Data is reactive. Research is proactive.
Many people put a tremendous amount of emphasis on data.
Why?
There are many reasons, that all sound like “the numbers don’t lie and everyone else is doing it.”
What would you say if I said that data alone doesn’t help your strategy?
How about if I said it can hurt your strategy?
Why would I say that?
Because all data looks backward.
All data is focused on the past.
Your data is perfect insight into what people did.
The challenge of strategy is creating a better future.
There is tension in this idea summed up by Roger L. Martin’s question: “What would have to be true?”
The reality is data is the past.
Strategy is the future.
Change is constant.
As NBA legend, Pat Riley said, “The only thing that is certain in life is change.”
Our focus on the future mixed with constant change forces us to be skeptical about how much we rely on data.
Why?
Customer needs can change quickly.
Fads can come and go.
Competitors are constantly looking at ways to improve upon our offer to steal market share from us.
This is where research comes in.
Research is a bridge-building tool that connects the past, present, and future in an actionable way.
But be careful.
If you don’t do your research correctly, you’ll fall victim to “garbage in, garbage out” research that can stop your progress in its path.
Marketing Professor, Alan Andreason, shared an idea in the 1980s called “Backward Market Research.”
His idea boils down to three steps that create market research that will help you build a strategy that can deliver growth.
Those three steps:
- What is our hypothesis?
- What is the best way for these answers to show up?
- Design your research around those two answers.
Hypothesis
Everything strategy begins with a question.
Market research does as well.
All hypotheses are assumptions that we can test to figure out if they are true.
A good hypothesis compares two or more variables.
There are two types of variables:
- Dependent: These come from your observations.
- Independent: These are variables you can control.
Depending on your business, a good hypothesis might look like:
- Offering more items will cause our online purchase size to increase by at least 5%.
- Developing personalized sponsorship packages will allow us to charge a premium to local businesses.
- Influencer marketing can help us drive top-of-mind awareness by 10% or more.
Your hypothesis matters because it establishes the foundation of your research.

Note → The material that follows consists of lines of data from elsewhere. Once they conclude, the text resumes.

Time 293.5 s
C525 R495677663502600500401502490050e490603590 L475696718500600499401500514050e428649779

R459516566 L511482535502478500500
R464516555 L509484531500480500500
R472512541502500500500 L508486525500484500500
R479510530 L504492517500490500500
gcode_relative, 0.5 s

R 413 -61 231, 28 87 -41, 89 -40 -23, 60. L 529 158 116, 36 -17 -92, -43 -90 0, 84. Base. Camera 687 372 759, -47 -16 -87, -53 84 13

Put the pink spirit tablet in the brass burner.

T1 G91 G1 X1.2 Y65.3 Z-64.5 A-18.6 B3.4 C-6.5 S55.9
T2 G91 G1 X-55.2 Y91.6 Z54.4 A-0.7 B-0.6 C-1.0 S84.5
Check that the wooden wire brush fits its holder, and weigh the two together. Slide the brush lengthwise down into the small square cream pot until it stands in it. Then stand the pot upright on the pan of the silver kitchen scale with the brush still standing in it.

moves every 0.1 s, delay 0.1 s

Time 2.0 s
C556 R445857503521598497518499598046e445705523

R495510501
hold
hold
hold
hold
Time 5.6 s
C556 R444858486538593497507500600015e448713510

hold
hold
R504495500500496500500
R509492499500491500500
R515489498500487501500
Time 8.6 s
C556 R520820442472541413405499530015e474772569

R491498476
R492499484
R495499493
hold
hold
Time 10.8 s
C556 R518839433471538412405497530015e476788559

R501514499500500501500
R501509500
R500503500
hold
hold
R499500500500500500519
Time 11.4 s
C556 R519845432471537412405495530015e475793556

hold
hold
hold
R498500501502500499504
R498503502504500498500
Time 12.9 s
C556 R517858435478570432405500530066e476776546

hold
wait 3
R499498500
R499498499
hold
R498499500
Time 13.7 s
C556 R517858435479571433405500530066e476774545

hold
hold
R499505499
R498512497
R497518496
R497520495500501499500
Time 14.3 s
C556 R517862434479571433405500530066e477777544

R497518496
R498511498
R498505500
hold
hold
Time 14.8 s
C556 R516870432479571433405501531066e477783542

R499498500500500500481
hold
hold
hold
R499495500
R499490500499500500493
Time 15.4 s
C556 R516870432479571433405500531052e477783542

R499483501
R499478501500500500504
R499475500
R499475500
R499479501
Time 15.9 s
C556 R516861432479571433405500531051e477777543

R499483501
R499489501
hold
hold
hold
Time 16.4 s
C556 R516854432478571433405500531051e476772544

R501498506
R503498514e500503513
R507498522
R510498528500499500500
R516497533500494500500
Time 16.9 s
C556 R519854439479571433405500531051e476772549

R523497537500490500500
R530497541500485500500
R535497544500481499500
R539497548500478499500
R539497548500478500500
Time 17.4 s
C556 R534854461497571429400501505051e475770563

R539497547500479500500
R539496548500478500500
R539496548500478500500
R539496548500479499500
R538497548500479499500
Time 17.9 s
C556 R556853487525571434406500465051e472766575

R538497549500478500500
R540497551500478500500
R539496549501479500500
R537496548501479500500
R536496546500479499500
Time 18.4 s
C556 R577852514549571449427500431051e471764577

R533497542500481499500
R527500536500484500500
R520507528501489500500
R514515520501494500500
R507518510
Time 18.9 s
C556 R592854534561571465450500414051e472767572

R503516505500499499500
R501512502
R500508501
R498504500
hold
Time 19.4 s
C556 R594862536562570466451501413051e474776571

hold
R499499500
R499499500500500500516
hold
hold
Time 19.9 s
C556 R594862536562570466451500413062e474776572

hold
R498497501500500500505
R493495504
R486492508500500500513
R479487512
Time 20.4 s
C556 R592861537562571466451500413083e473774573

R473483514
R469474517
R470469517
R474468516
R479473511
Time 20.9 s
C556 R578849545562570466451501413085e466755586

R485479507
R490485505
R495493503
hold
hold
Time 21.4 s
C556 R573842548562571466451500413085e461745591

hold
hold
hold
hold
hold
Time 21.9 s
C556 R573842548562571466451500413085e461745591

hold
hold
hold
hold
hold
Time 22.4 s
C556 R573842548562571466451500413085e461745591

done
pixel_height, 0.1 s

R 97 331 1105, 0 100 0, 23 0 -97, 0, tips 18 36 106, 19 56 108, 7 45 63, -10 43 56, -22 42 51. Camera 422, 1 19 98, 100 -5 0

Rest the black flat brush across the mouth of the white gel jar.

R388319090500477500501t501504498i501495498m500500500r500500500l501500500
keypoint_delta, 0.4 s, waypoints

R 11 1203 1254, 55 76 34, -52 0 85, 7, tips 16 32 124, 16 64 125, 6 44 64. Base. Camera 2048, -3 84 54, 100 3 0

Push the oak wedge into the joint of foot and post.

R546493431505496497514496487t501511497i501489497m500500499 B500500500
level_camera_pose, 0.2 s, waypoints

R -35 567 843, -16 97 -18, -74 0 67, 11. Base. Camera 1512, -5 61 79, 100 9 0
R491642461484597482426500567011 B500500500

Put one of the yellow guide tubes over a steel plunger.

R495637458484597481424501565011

A hypothesis is built using a mixture of data combined with signals and inputs you gain from the world around you.
These signals and inputs may come from things such as:
- Conversations with customers or prospects.
- Observations of how customers are using your products.
- Questions that you receive over and over.
There is no perfect formula for creating a hypothesis.
It is trial and error.
This emphasizes the importance of coming up with a question, testing it, and using what you learn to move forward or to go back to the start.
Your hypothesis should:
- Focus your research.
- Help you generate new solutions.
- Provide answers for social phenomena.
However, the hypothesis is only the first step.
Research
Good research doesn’t come in a one-size-fits-all package.
That’s why the shape of your research questions matters. The answers you are looking for might come in many forms.
- Multiple-choice.
- Stacked rankings.
- Focus groups.
- Long-form answers.
The key is to let the hypothesis point you to the correct research tool.
Design
This lights the path to designing your research.
Why is the design so important?
Good research helps you gain insights that others don’t have.
Too often, businesses are operating from the same playbook.
That isn’t always a bad thing.
But it isn’t always a good thing either.
If everyone is looking at the same playing field with the same lens, you risk becoming derivative of each other.
Falling into the “Commodity Trap”, chasing each other down the hole of discounts, attempting to win on price.
There are never real winners in a price war.
Designing good research follows a predictable path.
Start small.
Take your hypothesis to one person or a small group.
Test your thinking.
Validate the question.
Or, if it doesn’t hold up, throw it out.
The stakes are low.
Don’t look at a failed hypothesis as a loss.
Celebrate recognizing its defectiveness when you haven’t spent lots of time and money on it.
Go back to the drawing board.
If your hypothesis is valid, move up and test it with slightly larger groups such as focus groups or small gatherings.
The same process follows.
Validate the idea or not.
Again, don’t hesitate to dump a bad hypothesis.
If your question deserves more research, move to larger sets of your target market with tools such as surveys.
At each step, validate your question, and decide on next steps.
This process can open the door to unique insights.
These insights can help you find market space, opportunities, and offerings.
The choice isn’t data or research.
We need them both.
Data shows us what happened.
We mix that data with our insights and observations to ask a question.
This question creates the foundation for our research.
This research builds a bridge that connects us to the past meeting the present and pointing toward the future.
This is part of my ongoing series of posts about strategy and creating new opportunities.